L’enfer de l’autoroute
C’est d’abord l’enfer,
l’enfer du périphérique parisien
ce serpent hystérique se mordant la queue
comme un cercle obscur de bitume,
nous aliénant tragiquementt à la matière.
S’engouffrer dans les tunnels
dans l’enfilade sans fin des tunnels
où nulle lumière n’est possible
si ce n’est la pâle clarté des néons
sur un monde artificiel.
Se retrouver sur l’autoroute,
chacun chez soi dans son automobile
fermée à double tour,
lancée à tombeau ouvert,
visages crispés sur le compteur
regards mauvais à la dérobade,
4×4 noirs dont la gueule monstrueuse
veut t’engloutir tout cru.
Vézelay boude
Halte nécessaire à Vézelay,
les arbres à l’entrée du village montrent leurs poings serrés,
des hordes japonaises bien compactes
déferlent des bus pour mitrailler de la photo,
un contractuel zélé distribue machinalement des PV sur le parking.

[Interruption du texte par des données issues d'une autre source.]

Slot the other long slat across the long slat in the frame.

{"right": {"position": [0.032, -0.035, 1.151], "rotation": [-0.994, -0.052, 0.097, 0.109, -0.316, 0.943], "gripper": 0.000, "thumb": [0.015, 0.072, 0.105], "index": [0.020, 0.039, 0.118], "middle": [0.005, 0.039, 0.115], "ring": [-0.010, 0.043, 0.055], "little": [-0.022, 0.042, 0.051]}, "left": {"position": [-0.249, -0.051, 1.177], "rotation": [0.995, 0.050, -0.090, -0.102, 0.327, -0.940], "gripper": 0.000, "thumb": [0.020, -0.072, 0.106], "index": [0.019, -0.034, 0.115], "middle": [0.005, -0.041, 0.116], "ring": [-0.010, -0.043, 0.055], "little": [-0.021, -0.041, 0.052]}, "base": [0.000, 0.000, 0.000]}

La basilique de Vézelay semble boudeuse
elle n’aime pas ces nouveaux pèlerins venus de trop loin,
ce tourisme de masse qui encombre bruyamment son narthex,
la nef est grise
la crypte d’une tristesse sans fond
il vaut mieux partir,
s’en aller plus loin.
Tournus, le cadeau de Noël
L’abbatiale brille dans la nuit
un point d’exclamation sur son clocher,
la messe de Noël a commencé,
dans la nef toute blanche
ferveur de la foule chantant à tue-tête :
Peuples qui marchez dans la longue nuit,
Le jour va bientôt se lever.
Peuples qui cherchez le chemin de vie,
Dieu lui-même vient vous sauver (bis).Il est temps de lever les yeux vers le monde qui vient.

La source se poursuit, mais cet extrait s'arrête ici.